In this project, we will be implementing Variational Autoencoder (VAE) and its variations, namely Beta Variational Autoencoder (Beta-VAE) and Conditional Variational Autoencoder (CVAE). After completing the implementations, we will investigate the effect of the beta parameter on disentanglement and generation quality, with the aim of gaining insights into the relationship between these factors.

Requirement

First, you need to install the required dependencies. You can do this by running the following command in your terminal:

make requirements

This command will automatically install all the necessary libraries and dependencies needed to run the code in this repository. Make sure you have the required libraries installed before proceeding with the next steps.

Models

As mentioned earlier, we have implemented three different types of Variational Autoencoders (VAEs): Vanilla VAE, Beta VAE, and Conditional VAE (CVAE).

1.Vanilla VAE:

The Vanilla VAE consists of an encoder and a decoder. The encoder provides a representation for us, which usually follows a Normal distribution. The loss function of the VAE consists of two terms: the reconstruction term and the KL divergence term. The VAE aims to minimize the sum of these two terms with a coefficient of 1 (equally weighted).

$$\mathcal{L}(\theta, \phi ; \mathbf{x}, \mathbf{z})=\mathbb{E}{q\phi(\mathbf{z} \mid \mathbf{x})}\left[\log p_\theta(\mathbf{x} \mid \mathbf{z})\right]-D_{K L}\left(q_\phi(\mathbf{z} \mid \mathbf{x}) | p(\mathbf{z})\right)$$

vae_architecture
VAE architecture

2.Beta-VAE:

The Beta-VAE is similar to the Vanilla VAE, but the terms in the loss function are combined with each other using the coefficient beta. Beta has a value greater than one. By considering the value of beta, the coefficient of the second term (KL divergence), we can control the quality of generated images. Smaller values of beta result in higher image quality, while larger values of beta encourage more disentangled representations in the latent space.

$$\mathcal{L}(\theta, \phi ; \mathbf{x}, \mathbf{z})=\mathbb{E}{q\phi(\mathbf{z} \mid \mathbf{x})}\left[\log p_\theta(\mathbf{x} \mid \mathbf{z})\right]-\beta \times D_{K L}\left(q_\phi(\mathbf{z} \mid \mathbf{x}) | p(\mathbf{z})\right)$$

3.CVAE:

In Conditional VAE (CVAE), we incorporate labels as additional inputs alongside the images in the encoder and decoder.

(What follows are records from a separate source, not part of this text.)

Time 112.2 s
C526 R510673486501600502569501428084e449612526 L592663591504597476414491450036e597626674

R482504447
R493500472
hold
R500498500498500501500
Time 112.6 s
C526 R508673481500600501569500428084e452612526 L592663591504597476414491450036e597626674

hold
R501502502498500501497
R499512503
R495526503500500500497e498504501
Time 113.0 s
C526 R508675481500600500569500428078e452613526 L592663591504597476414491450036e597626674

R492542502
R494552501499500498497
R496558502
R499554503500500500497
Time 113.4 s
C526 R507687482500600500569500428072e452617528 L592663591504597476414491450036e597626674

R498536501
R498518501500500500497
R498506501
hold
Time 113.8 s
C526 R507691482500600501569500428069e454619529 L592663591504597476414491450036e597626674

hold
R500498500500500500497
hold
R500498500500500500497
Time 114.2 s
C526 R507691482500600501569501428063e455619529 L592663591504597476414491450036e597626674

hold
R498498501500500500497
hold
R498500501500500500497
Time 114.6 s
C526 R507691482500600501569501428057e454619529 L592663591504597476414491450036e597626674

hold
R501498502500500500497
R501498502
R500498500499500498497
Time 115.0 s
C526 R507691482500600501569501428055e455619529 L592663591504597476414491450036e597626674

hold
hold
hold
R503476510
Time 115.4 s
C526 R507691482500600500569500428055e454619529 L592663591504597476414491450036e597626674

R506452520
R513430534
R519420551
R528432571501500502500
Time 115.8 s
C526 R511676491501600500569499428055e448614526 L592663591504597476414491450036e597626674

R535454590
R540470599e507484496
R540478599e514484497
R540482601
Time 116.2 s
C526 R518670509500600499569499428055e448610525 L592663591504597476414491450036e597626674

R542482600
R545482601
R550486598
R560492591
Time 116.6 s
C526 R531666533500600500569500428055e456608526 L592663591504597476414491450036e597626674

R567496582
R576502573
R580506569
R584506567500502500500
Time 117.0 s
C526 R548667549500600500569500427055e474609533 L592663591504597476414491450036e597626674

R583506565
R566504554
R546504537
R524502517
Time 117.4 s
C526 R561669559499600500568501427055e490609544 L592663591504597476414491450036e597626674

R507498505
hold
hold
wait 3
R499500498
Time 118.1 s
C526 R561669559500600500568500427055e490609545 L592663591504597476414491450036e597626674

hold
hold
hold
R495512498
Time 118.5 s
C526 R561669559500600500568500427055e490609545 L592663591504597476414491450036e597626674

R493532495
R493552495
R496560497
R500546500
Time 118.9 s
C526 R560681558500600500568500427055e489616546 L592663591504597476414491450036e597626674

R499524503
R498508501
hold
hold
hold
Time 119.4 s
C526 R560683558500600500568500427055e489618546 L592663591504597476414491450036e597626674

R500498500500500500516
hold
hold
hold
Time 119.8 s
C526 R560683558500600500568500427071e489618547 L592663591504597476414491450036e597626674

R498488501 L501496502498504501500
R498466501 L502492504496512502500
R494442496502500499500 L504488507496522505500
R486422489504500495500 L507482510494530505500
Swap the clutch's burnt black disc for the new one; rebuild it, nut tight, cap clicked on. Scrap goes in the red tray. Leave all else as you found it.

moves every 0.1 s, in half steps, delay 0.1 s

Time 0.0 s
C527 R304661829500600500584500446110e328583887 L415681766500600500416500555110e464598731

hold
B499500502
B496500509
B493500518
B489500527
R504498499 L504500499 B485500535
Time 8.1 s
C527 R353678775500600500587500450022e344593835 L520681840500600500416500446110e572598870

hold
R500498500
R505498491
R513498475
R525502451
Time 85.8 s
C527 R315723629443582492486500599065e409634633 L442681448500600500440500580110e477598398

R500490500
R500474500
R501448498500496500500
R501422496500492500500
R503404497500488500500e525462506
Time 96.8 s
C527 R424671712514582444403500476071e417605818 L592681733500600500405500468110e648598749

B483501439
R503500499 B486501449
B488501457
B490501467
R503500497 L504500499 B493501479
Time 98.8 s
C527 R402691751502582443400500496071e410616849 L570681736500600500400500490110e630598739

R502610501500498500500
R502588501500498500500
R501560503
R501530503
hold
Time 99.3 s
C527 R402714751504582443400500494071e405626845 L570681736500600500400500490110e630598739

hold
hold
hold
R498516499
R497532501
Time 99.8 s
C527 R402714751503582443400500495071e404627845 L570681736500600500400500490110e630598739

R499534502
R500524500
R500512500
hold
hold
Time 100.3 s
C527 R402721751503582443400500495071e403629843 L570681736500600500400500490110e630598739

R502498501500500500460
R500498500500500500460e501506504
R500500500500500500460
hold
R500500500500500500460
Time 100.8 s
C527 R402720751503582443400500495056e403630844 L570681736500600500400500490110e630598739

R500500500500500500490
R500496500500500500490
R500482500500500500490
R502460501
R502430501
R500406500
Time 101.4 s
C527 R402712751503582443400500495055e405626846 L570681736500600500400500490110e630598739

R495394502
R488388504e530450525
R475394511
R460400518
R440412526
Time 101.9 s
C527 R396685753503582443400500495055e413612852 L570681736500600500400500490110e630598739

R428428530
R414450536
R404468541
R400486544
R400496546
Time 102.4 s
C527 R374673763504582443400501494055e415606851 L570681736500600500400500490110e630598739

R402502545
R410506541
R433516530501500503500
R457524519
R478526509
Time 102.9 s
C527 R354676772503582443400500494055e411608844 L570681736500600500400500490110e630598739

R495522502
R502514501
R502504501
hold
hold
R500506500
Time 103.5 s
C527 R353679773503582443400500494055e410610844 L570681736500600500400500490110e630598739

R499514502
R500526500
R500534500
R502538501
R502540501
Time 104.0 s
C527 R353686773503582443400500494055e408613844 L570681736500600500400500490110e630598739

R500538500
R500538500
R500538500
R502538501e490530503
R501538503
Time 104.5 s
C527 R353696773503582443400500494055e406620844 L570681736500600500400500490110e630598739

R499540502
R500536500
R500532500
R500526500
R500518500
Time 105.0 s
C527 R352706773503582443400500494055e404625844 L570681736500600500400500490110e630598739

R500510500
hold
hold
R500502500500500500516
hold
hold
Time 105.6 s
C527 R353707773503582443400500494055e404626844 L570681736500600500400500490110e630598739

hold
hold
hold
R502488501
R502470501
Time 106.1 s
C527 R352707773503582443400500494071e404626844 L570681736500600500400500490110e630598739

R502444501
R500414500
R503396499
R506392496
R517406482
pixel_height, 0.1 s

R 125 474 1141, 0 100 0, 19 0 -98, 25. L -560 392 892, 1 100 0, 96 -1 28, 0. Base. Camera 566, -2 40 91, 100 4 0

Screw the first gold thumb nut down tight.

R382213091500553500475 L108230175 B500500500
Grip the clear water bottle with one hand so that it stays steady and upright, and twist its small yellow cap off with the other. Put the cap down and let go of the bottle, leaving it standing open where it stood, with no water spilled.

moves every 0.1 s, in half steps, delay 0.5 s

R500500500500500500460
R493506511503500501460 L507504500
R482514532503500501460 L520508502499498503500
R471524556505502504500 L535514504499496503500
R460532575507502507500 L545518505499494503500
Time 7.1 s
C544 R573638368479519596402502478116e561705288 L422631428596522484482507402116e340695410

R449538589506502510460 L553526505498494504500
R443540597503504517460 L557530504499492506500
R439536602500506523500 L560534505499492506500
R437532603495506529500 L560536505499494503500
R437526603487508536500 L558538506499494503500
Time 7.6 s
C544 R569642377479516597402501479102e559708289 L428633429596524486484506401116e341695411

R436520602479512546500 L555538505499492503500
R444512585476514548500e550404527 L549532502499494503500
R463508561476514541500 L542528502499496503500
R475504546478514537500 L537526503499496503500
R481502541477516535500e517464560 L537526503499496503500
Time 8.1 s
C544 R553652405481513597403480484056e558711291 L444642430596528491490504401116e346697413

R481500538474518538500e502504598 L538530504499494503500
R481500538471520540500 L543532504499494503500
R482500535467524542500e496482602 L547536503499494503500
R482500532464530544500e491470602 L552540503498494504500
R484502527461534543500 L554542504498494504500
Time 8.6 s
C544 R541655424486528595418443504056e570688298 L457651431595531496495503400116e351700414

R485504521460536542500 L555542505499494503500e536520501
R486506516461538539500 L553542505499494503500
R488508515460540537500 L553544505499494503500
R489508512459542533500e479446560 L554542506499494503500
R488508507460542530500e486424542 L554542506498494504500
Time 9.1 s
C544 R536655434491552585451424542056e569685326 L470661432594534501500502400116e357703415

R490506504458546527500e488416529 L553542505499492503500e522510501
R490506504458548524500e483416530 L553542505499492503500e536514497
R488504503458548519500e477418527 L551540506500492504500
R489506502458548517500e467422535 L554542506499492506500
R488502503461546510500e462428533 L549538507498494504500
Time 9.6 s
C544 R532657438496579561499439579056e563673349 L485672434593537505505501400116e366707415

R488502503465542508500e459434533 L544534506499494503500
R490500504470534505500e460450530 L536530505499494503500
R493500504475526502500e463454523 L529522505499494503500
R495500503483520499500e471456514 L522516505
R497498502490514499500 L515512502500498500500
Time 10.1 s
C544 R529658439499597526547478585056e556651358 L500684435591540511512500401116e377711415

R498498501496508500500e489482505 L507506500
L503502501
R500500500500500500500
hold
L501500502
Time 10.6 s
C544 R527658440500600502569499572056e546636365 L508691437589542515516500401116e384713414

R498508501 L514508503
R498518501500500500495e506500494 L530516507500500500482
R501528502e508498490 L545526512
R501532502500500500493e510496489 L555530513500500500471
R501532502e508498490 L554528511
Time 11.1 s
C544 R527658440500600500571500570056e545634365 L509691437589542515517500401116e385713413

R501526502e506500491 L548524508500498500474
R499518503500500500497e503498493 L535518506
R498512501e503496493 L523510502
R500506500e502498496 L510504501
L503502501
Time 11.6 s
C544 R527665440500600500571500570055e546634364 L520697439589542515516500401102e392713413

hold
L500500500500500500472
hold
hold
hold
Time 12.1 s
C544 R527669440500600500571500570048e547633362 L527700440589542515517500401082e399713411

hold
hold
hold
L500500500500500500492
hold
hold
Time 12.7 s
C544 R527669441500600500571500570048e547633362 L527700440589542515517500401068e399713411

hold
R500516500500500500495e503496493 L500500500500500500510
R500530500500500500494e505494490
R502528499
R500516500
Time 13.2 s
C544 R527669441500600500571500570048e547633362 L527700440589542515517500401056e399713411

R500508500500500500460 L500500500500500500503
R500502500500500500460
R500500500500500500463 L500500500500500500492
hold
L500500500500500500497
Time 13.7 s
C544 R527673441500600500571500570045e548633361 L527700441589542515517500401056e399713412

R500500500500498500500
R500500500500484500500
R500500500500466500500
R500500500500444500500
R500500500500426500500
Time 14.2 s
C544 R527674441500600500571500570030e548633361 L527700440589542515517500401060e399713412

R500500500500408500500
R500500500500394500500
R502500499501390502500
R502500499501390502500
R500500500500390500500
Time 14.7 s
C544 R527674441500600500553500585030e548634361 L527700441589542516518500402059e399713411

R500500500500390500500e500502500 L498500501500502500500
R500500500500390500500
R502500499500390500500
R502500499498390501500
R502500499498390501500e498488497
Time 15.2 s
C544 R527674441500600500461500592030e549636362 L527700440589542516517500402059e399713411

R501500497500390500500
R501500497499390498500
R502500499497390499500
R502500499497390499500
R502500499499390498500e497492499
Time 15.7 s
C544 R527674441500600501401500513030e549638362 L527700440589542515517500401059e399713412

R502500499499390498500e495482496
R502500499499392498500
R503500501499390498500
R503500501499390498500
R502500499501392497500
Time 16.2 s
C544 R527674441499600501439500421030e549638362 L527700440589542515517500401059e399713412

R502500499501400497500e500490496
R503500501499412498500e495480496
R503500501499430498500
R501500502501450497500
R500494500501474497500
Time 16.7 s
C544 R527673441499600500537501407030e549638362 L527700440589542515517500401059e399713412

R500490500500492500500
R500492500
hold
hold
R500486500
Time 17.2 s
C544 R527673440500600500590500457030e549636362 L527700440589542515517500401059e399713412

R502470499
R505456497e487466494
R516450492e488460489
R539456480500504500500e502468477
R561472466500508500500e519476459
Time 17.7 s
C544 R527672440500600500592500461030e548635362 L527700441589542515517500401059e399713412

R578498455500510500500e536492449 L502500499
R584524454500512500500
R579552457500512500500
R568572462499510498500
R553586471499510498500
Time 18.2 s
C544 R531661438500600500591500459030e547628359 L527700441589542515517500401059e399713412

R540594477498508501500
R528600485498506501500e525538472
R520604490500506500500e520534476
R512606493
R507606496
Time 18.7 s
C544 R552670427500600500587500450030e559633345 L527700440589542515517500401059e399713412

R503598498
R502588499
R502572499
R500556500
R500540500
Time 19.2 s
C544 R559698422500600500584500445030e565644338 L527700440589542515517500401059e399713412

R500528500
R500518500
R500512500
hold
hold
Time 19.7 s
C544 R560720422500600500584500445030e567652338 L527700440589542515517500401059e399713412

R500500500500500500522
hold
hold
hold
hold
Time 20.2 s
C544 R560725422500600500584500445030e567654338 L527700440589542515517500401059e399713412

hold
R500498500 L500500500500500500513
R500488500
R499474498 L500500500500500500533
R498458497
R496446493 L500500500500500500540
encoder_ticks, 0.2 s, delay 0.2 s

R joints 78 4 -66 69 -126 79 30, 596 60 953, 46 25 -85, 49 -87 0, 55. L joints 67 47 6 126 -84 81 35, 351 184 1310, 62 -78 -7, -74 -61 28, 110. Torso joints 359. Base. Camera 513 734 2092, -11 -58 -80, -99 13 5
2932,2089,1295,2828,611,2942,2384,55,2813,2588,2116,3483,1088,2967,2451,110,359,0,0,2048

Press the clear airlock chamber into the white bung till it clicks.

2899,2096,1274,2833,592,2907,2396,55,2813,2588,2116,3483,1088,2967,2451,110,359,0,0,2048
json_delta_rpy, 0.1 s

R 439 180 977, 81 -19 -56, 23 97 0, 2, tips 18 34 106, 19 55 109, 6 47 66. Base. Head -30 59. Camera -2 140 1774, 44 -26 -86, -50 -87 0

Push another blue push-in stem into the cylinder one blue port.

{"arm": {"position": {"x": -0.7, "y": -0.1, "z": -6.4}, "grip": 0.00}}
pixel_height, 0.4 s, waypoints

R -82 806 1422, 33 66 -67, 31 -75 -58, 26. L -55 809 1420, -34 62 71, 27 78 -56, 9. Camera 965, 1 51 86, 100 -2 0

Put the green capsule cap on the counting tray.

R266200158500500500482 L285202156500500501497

In other words, the inputs of the encoder in CVAE are images and labels, and the inputs of the decoder are latent representations and labels. After training the model, we can generate or reconstruct images of a specific class by providing the corresponding label.

cvae_architecture
Conditional-VAE architecture

Dataset: MNIST

The MNIST dataset is a widely-used benchmark dataset in the field of machine learning and computer vision. It consists of a collection of grayscale images of handwritten digits, ranging from 0 to 9. The dataset is composed of 60,000 training images and 10,000 test images, each of which is 28 pixels by 28 pixels in size. The images are accompanied by corresponding labels indicating the correct digit for each image. The MNIST dataset is commonly used for tasks such as image classification, where the goal is to train a machine learning model to accurately predict the digit represented in a given image.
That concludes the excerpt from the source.